Expression constructs including pGL3-WT (wild type), pGL3-31360C, pGL3-31436A, pGL3-31437A, pGL3-31487G, pGL3-31856 T and pGL3-31979_80InsG were transfected into H9c2 cells. Transfection results showed that variants [g.31436G>A, g.31437C>A (rs769262495), g.31487C>G (rs1053351749) and g.31856C>T (rs1385460518)] significantly decreased GATA4 gene promoter activity (P < 0.01). The variant [g.31360 T>C (rs372004083)] had minimal effect (P>0.05). In contrast, the variant (g.31979_80InsG) had no effects (P>0.05) (Fig. 2).

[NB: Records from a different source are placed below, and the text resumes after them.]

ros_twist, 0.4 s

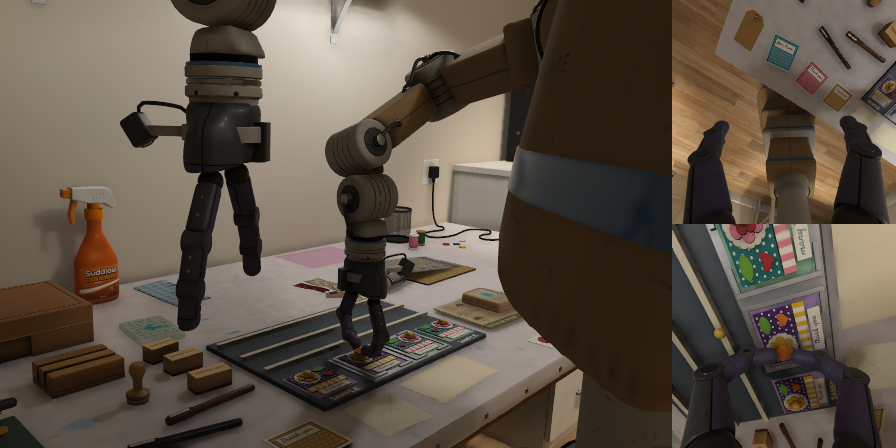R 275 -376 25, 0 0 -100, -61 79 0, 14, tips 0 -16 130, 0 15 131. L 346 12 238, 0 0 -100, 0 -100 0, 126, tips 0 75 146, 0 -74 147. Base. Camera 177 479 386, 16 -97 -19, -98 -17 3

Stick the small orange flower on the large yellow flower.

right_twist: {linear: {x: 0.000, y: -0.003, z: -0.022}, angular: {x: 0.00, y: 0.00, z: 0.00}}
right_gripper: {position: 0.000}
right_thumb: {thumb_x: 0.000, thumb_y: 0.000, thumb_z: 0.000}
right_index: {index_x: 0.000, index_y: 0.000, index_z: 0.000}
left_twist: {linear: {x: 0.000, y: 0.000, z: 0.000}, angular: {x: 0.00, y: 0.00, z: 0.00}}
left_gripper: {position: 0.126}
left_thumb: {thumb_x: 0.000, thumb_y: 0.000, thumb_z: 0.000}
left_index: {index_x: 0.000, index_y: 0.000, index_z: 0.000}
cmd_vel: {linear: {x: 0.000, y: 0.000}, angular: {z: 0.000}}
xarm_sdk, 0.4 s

EMSA was performed to determine whether the regulatory variants effected on the binding of transcription factors. The oligonucleotides (30 bp) were biotin-labelled as probes (Table 2). EMSA showed that variants [g.31360 T>C (rs372004083) and g.31437C>A (rs769262495)] significantly weakened or abolished the binding ability of unknown transcription factors (Fig. 3). The affected transcription factors probably functioned as activators, requiring further investigation. In addition, EMSA did not detect the effects of other three variants on transcription factor binding (data not shown), likely due to the sensitivity limitation.